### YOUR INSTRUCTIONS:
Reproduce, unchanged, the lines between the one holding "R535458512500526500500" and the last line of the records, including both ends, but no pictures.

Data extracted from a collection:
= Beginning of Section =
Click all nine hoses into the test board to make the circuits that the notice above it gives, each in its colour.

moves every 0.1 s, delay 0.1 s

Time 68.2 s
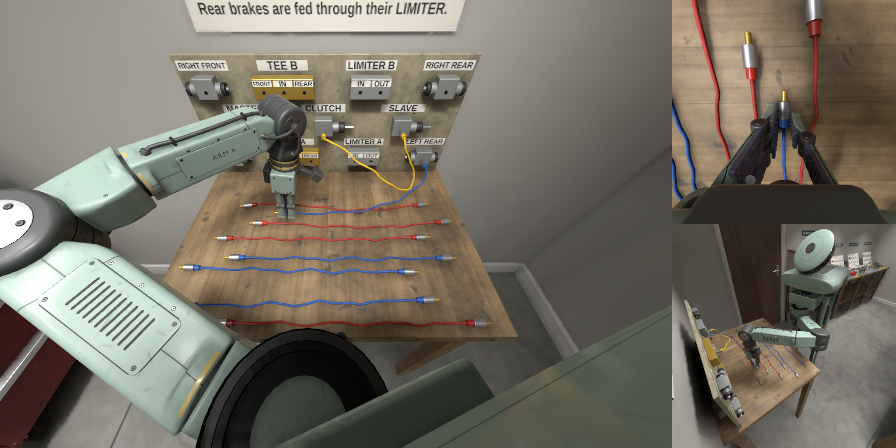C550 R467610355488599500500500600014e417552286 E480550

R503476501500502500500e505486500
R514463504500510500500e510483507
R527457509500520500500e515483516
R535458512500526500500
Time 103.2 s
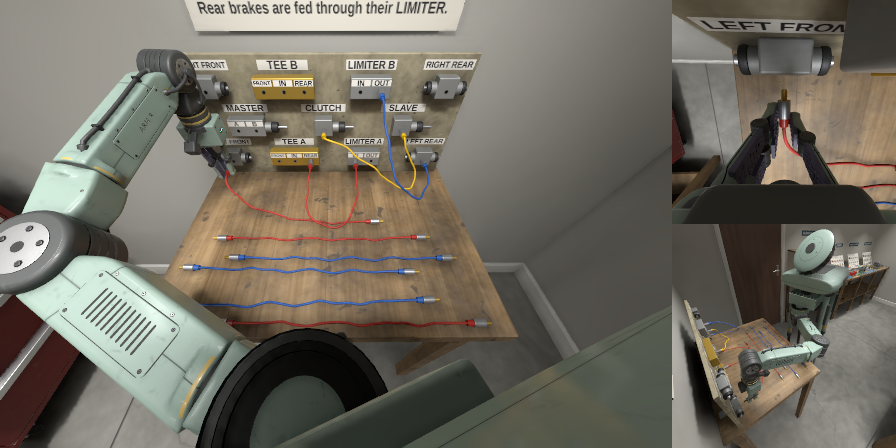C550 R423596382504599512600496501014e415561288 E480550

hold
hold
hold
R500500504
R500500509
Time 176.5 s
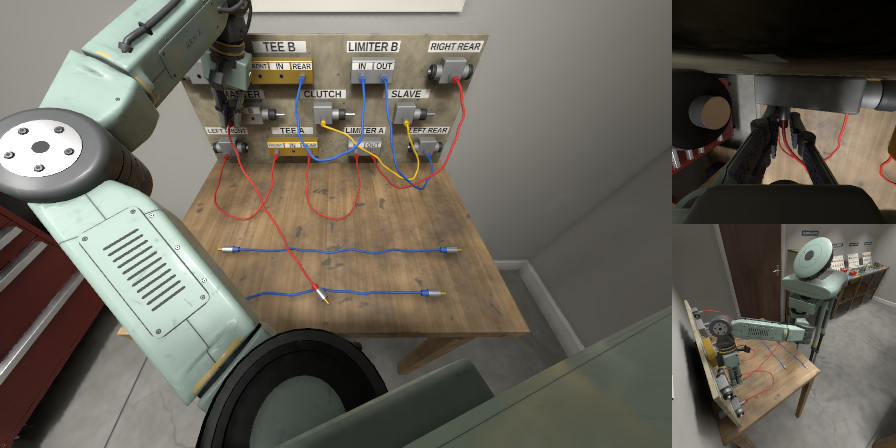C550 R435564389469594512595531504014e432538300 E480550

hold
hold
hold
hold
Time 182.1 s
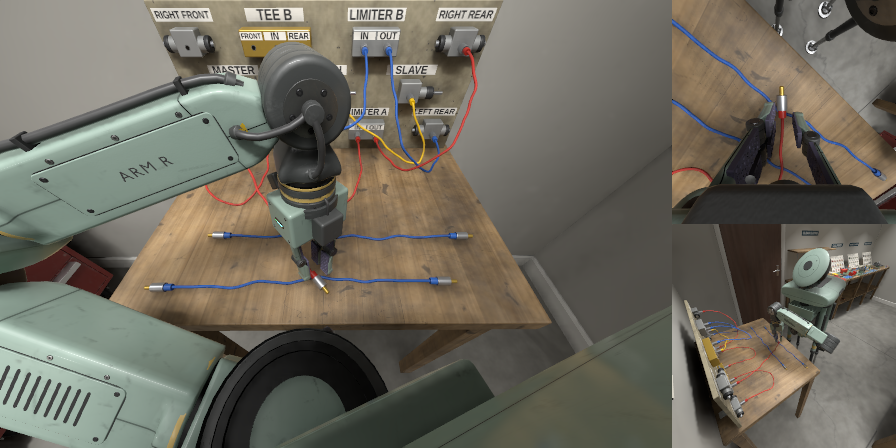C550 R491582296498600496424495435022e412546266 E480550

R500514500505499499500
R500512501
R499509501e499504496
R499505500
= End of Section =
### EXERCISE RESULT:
R535458512500526500500
Time 103.2 s
C550 R423596382504599512600496501014e415561288 E480550

hold
hold
hold
R500500504
R500500509
Time 176.5 s
C550 R435564389469594512595531504014e432538300 E480550

hold
hold
hold
hold
Time 182.1 s
C550 R491582296498600496424495435022e412546266 E480550

R500514500505499499500
R500512501
R499509501e499504496
R499505500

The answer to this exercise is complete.